Seitdem hat die Stimmung gegen den Krieg viel mehr zugenommen. Die Menschen sprechen darüber in der Öffentlichkeit. Viele beteiligen sich aktiv an der Organisierung von Protesten. Seit Wochen gibt es landesweit viele Aktionen. 30.000 Menschen haben Anfang Oktober im Central-Park in New York gegen den Krieg protestiert.

Überall in den Städten entlang der Ostküste, in Houston in Texas, in Chicago und auch in vielen kleinen Städten sind Gruppen entstanden, die für die Demonstration heute in Washington mobilisiert haben. Dasselbe hat sich im Westen der USA vollzogen, wo ebenfalls heute eine Großdemonstration in San Francisco stattfindet.

Der U.S.-Congress hat darin versagt, den Krieg zu stoppen. Tatsächlich hat er für den Krieg gestimmt. Und auch der UN-Sicherheitsrat hat den Krieg nicht gestoppt.
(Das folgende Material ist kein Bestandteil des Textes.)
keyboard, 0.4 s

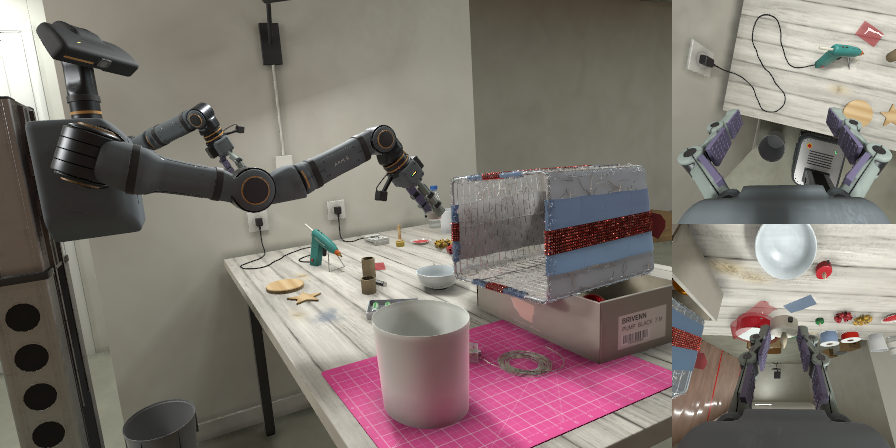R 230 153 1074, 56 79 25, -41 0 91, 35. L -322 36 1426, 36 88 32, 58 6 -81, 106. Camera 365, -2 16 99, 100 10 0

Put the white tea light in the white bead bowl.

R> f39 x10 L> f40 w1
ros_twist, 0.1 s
Schröder und Fischer von der deutschen Regierung haben sich gegen den Krieg ausgesprochen, aber die U.S.-amerikanischen Flugzeuge mit Kriegsmaterial starten immer noch von den US-Basen aus Spangdahlem und Ramstein in die Golfregion.

Die weltweite Antikriegsbewegung ist die einzige Kraft, die diesen Kriegskurs noch stoppen kann.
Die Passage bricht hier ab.